Checklist (Please check before submitting)
Describe the bug
HS EventMon trusts the AppName and EventID fields embedded in incoming CFE_EVS_LONG_EVENT_MSG_MID packets, but it does not verify that the software-bus message actually originated from that named application. When a matching EventMon rule is configured, HS will execute privileged actions such as processor reset, app restart, or app deletion based only on spoofable payload identity.
In the reproduced native_std sample deployment, this is not a purely theoretical code issue.

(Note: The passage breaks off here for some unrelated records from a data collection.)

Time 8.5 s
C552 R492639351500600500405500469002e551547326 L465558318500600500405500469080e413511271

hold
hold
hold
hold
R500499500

I reproduced an end-to-end chain where:
- attacker-controlled data was delivered through the normal UDP command-ingest path,
- CF/CFDP retained an attacker-controlled
HS.EventMon_Tbl file on the target runtime filesystem,
- the normal
CFE_TBL management path loaded and activated that table, and
- a forged
CFE_EVS_LONG_EVENT_MSG_MID packet caused HS to execute CFE_ES_ResetCFE() and reset the processor.
To Reproduce
- Run the standard
native_std sample deployment and start core-cpu1.
- Deliver a crafted
hs_emt_visa22.tbl over the normal UDP -> CI_LAB -> CF/CFDP path so that CF retains it as /cf/hs_emt_visa22.tbl.
- Send normal
CFE_TBL commands to:
- abort any stale load state,
- load
/cf/hs_emt_visa22.tbl,
- validate the inactive buffer, and
- activate
HS.EventMon_Tbl.
- Send the normal
HS EnableEventMon command.
- Inject a forged
CFE_EVS_LONG_EVENT_MSG_MID packet whose payload sets:
AppName = CFE_TIME
EventID = 0x2222
- Observe that
HS matches the spoofed payload fields and performs a processor reset.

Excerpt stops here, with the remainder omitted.